TOKYO — A l’heure où les bars éteignent leurs néons dans le quartier de Ginza, la journée commence au marché voisin de Tsukiji, au son de la cloche annonçant dès l’aube les premières ventes à la criée de thons.
Réunis dans un vieil entrepôt du plus grand marché aux poissons du monde — Tsukiji, sur la baie de Tokyo, est grand comme 40 stades de football — des adjudicateurs égrènent les enchères d’une voix forte, attribuant au plus offrant des centaines de thons frais et congelés.
A côté, des poissonniers armés de couteaux longs comme des sabres découpent avec précision des tranches de viande rouge, alors que des chariots se croisent dans un ballet incessant le long des allées étroites.
Chaque jour, le célèbre marché livre plus de 2.000 tonnes de poissons et coquillages, de 500 variétés différentes, aux dizaines de milliers de restaurants de sushi, de sashimi et aux commerces du grand Tokyo. Mais ses énormes thons rouges, qui font le délice des gourmets japonais et la joie des touristes étrangers, pourraient un jour disparaître des étals.
La décision sera prise lors de la réunion qui se tient à Doha jusqu’au 25 mars, de la CITES, l’organisation affiliée à l’ONU chargée de la protection des espèces en danger.
Une interdiction du commerce du thon rouge pêché dans l’Atlantique et en Méditerranée pourrait bien être votée à cette occasion, si les deux tiers des membres présents suivent la recommandation des Etats-Unis et de l’Union européenne.
« Je ne peux imaginer des sushi sans thon », déclare Ayaka Mimura, une étudiante de 21 ans, rencontrée sur le marché de Tsukiji. « Bien sûr que je suis contre la surpêche.
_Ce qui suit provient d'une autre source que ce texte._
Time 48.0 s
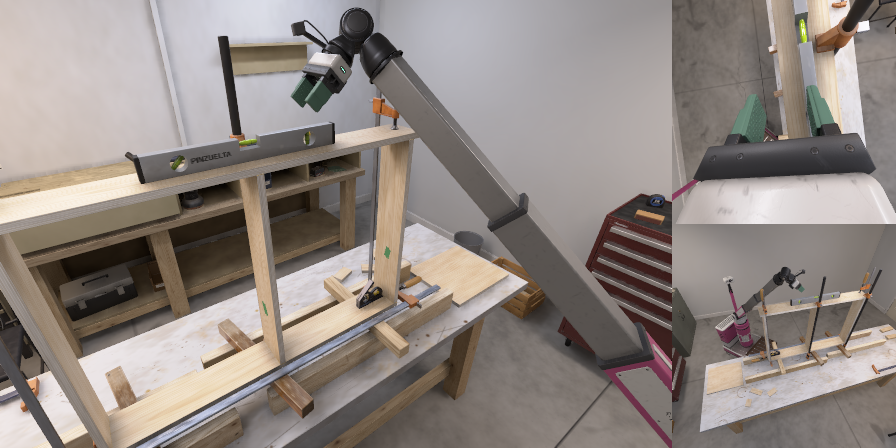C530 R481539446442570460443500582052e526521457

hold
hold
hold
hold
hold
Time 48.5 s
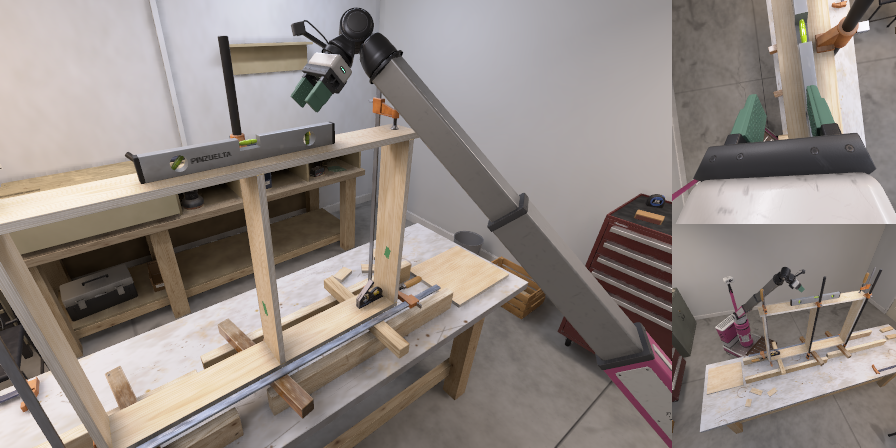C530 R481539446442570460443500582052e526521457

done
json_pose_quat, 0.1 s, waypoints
Mais une interdiction soudaine et totale, ça me dérange. On mange juste du poisson comme d’autres mangent du boeuf », proteste-t-elle.
Le Japon, qui consomme les trois quarts du thon rouge pêché dans le monde, juge trop sévère une interdiction du commerce international et n’écarte pas la possibilité de s’y soustraire si elle est décrétée.
« C’est tout à fait injuste de traiter les thons comme on le fait pour les lions, les tigres et les éléphants », réplique Yuichiro Harada, un responsable d’un groupe d’influence prônant une pêche « responsable ».
« Contrairement à ces espèces, le thon peut porter des centaines de millions d’oeufs et est reconnu internationalement comme un produit d’alimentation commercial », souligne-t-il.
Le thon rouge, connu sous le nom de « kuro maguro » (thon noir) en japonais, est le plus grand des thonidés et très apprécié par les amateurs de sushi et sashimi.
Un sushi d' »otoro », la partie la plus grasse du ventre du poisson, peut atteindre 2.000 yens (16 euros) dans certains restaurants de luxe de Tokyo.
Le gouvernement japonais se veut rassurant et affirme que même en cas d’interdiction, le thon ne disparaîtra pas du jour au lendemain des comptoirs.
Quelque 20.000 tonnes de thon rouge congelé sont stockées dans l’archipel et 25.000 tonnes sont capturées chaque année dans le Pacifique, contre 19.000 tonnes importées annuellement d’Atlantique.
L’Agence des pêcheries craint toutefois que l’interdiction s’étende aux autres zones de pêche.
« Nous ne sommes pas optimistes sur cette réunion », confie Hisashi Endo, un des responsable de l’Agence. « Nous avons peur que ses décisions soient ensuite appliquées au Pacifique et à d’autres océans ».